For a detailed feature-by-feature comparison of each module against the library it replaces, see FEATURE_PARITY.md.
A natural question: why not contribute these derivation improvements directly to Circe, Jsoniter Scala, and other libraries?
Different foundations require different codebases. Kindlings' derivation is built on Hearth, a macro toolkit that provides high-level, cross-platform abstractions over Scala 2 and Scala 3 metaprogramming. Existing libraries use their own macro infrastructure (or Shapeless/Mirrors). Replacing the internals of a library with a completely different macro foundation is not a patch — it's a rewrite of the derivation layer, with different trade-offs, different error handling, and different supported types. That's not something you sneak into a PR.

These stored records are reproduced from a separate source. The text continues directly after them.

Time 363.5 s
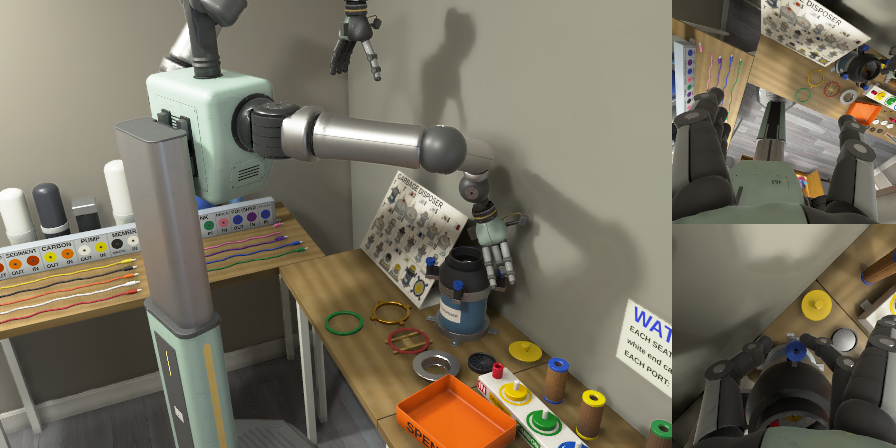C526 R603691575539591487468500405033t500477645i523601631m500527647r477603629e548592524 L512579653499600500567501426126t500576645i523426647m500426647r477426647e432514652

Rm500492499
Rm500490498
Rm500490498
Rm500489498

Maintaining cross-version compatibility is a design constraint, not a feature flag. Most libraries have separate Scala 2 and Scala 3 implementations with different capabilities and sometimes different APIs. Kindlings is built from the ground up to share a single API and a single derivation logic across both versions. Retrofitting this onto a library that was designed differently would mean restructuring their entire build and module layout.
Independence allows faster iteration. Kindlings can support new type categories (named tuples, opaque types, Java enums), experiment with better error messages, and optimize compilation speed without being blocked by the release cycle or design philosophy of upstream libraries. If an approach proves successful here, it can inform upstream improvements — but it doesn't have to wait for consensus to ship.
Dogfooding Hearth in production conditions. Kindlings serves as a real-world stress test for Hearth's abstractions. If Hearth can't handle the complexity of deriving codecs for Circe, Avro, or Jsoniter Scala, that's a bug to fix before anyone else hits it. Every corner case discovered here makes Hearth more robust for all its users.
Learning by example. Kindlings doubles as a reference for how to use Hearth in practice — complete, tested derivation implementations that you can study, rather than piecing together usage from API docs alone.